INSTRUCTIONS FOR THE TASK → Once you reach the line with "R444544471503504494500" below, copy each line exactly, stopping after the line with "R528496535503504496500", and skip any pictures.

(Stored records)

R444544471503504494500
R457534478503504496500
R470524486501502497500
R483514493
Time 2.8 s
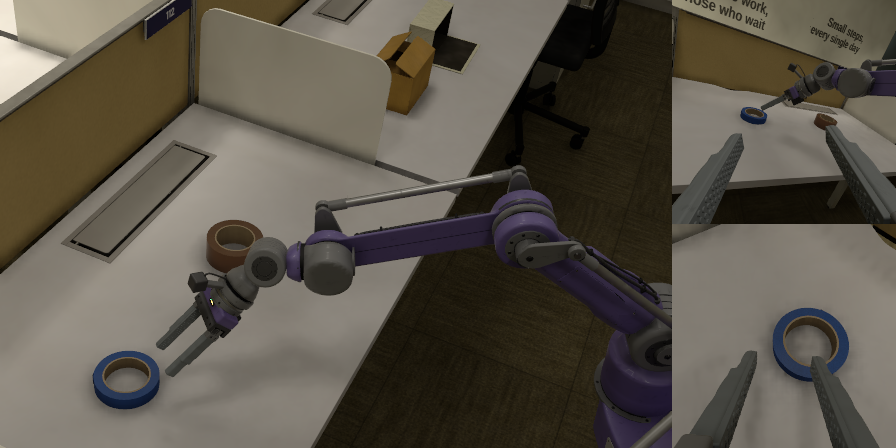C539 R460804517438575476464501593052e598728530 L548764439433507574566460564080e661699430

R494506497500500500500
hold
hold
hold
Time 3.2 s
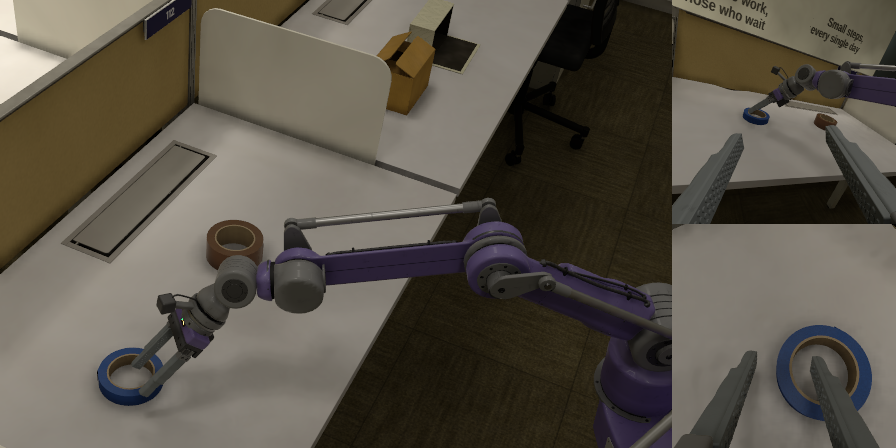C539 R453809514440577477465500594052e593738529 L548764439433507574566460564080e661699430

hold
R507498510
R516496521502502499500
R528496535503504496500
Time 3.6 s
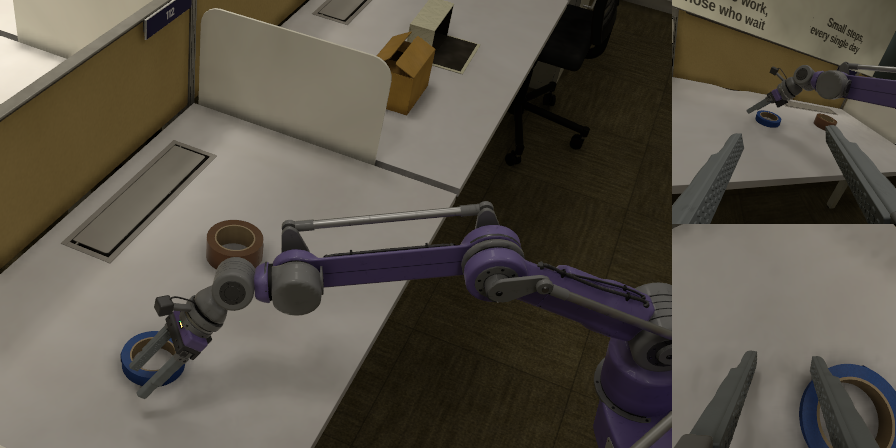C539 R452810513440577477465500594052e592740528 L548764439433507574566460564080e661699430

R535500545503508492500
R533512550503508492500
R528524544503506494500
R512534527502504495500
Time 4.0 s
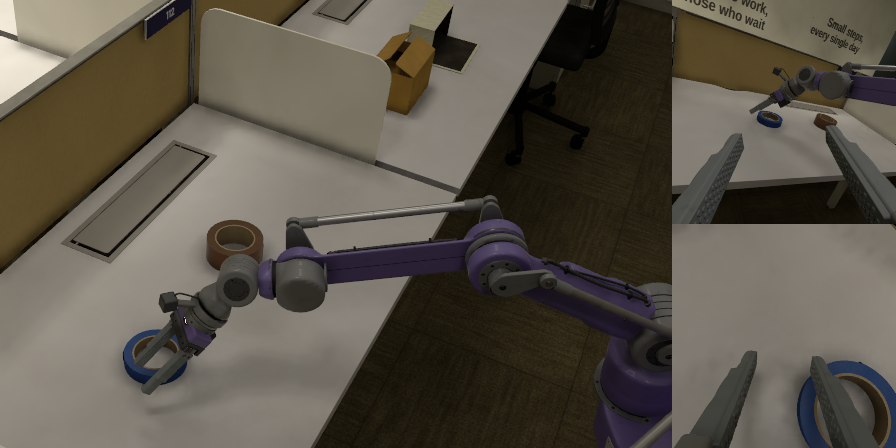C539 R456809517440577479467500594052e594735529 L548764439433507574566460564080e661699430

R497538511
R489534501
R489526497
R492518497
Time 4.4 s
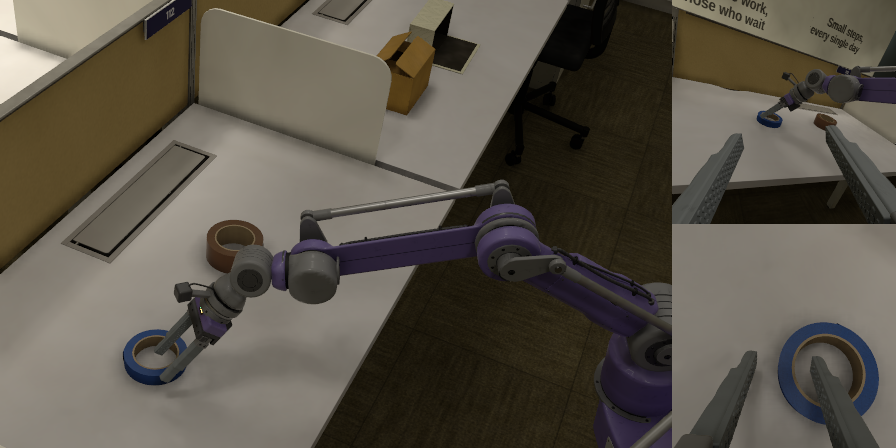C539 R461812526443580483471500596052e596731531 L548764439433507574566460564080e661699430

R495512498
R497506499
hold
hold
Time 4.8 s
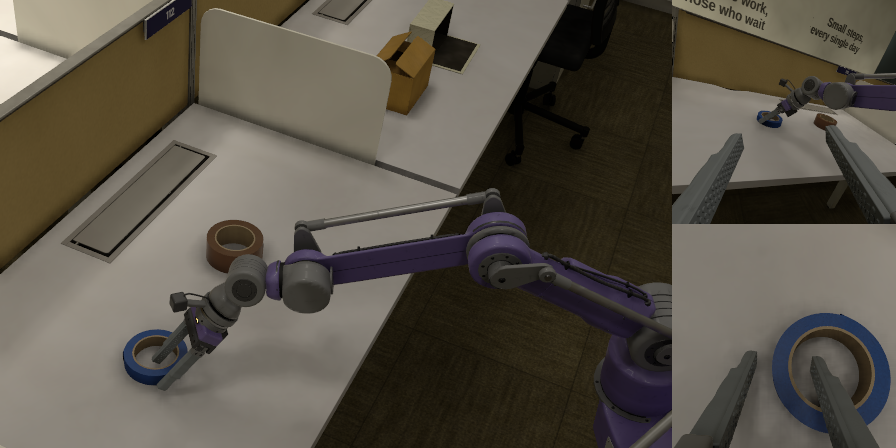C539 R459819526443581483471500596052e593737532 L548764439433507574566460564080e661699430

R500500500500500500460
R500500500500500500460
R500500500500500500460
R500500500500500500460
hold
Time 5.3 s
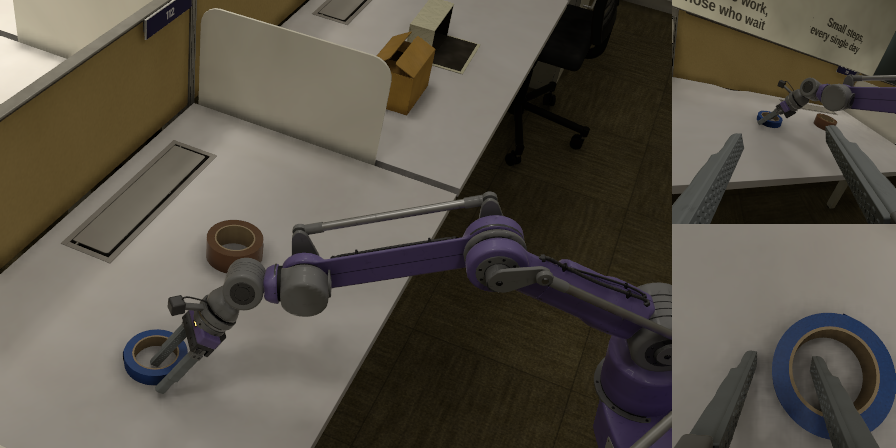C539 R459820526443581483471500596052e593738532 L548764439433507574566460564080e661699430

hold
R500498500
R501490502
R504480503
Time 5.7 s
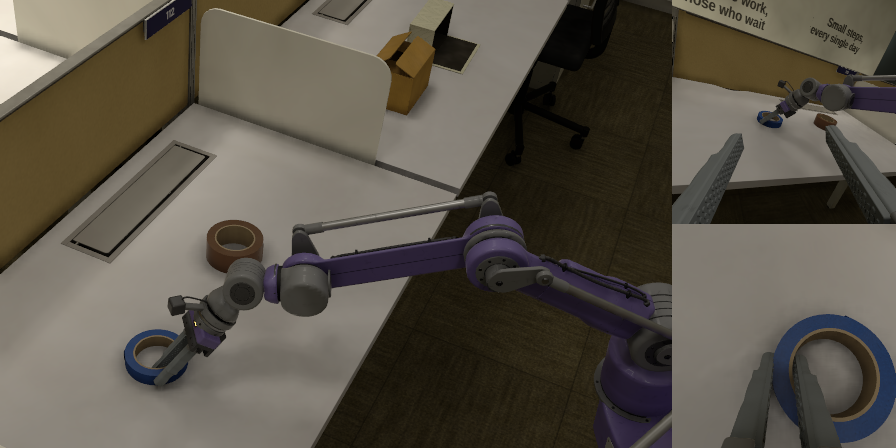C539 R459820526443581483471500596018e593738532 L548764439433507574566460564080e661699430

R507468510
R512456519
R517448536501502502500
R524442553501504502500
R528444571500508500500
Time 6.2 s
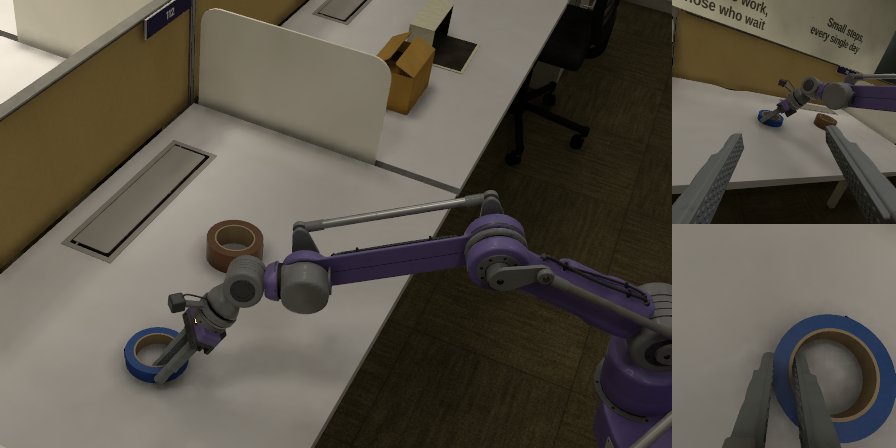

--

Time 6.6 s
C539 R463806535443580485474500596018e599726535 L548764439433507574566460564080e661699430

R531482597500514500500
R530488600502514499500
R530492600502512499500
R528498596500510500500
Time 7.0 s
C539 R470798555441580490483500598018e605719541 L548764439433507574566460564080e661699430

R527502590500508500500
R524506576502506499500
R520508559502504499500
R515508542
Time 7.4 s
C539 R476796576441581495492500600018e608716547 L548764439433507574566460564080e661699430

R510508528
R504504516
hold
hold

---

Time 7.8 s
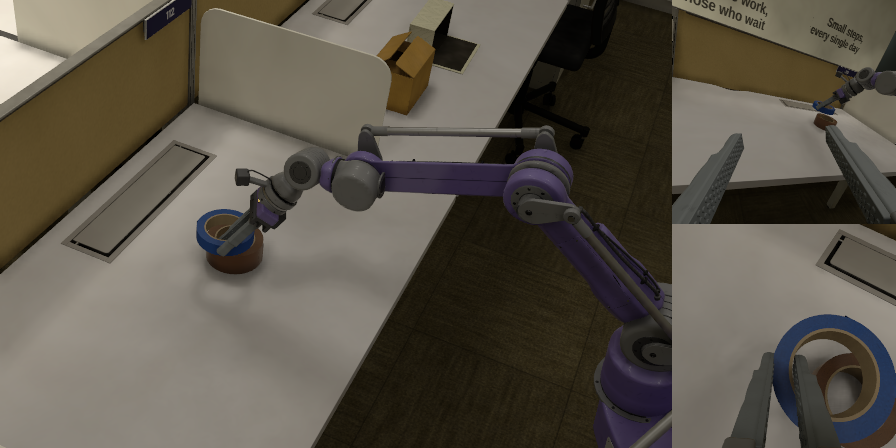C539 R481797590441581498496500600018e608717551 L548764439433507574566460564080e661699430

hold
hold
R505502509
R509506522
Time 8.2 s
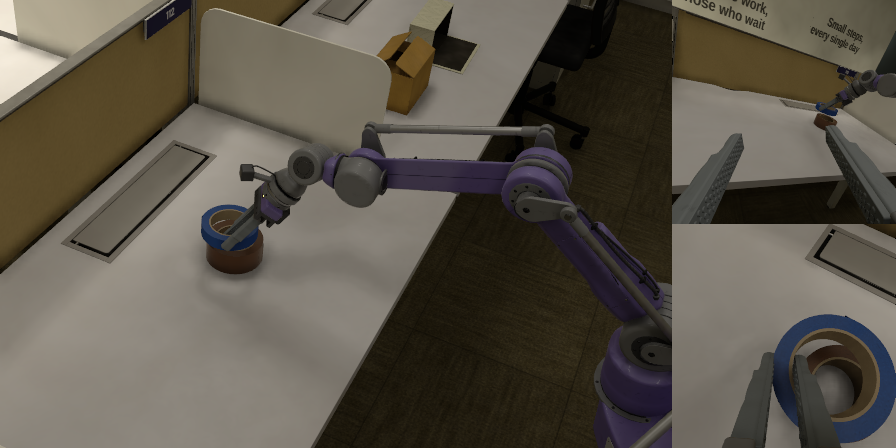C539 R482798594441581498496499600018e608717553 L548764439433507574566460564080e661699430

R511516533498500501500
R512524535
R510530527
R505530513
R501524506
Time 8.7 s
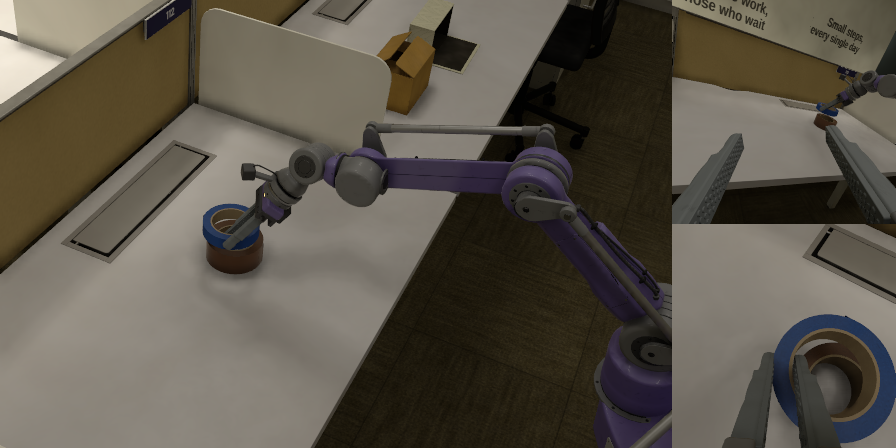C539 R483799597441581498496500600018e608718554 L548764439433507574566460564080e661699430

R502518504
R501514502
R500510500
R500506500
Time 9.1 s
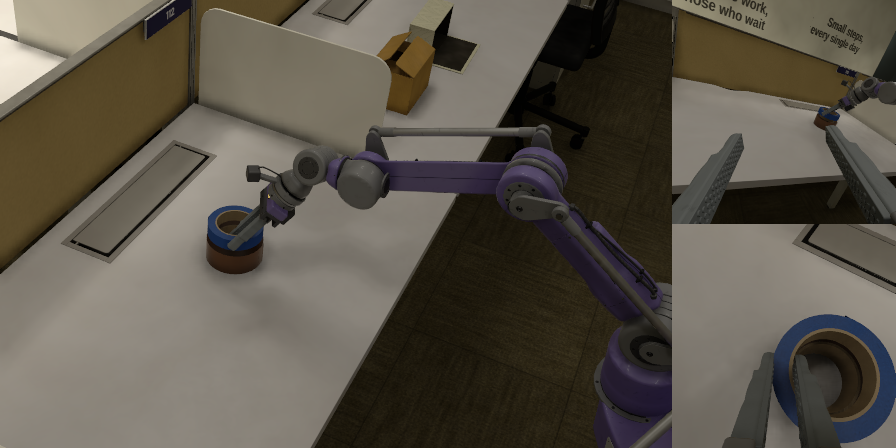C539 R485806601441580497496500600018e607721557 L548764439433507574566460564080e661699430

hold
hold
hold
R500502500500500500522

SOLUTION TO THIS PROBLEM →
R444544471503504494500
R457534478503504496500
R470524486501502497500
R483514493
Time 2.8 s
C539 R460804517438575476464501593052e598728530 L548764439433507574566460564080e661699430

R494506497500500500500
hold
hold
hold
Time 3.2 s
C539 R453809514440577477465500594052e593738529 L548764439433507574566460564080e661699430

hold
R507498510
R516496521502502499500
R528496535503504496500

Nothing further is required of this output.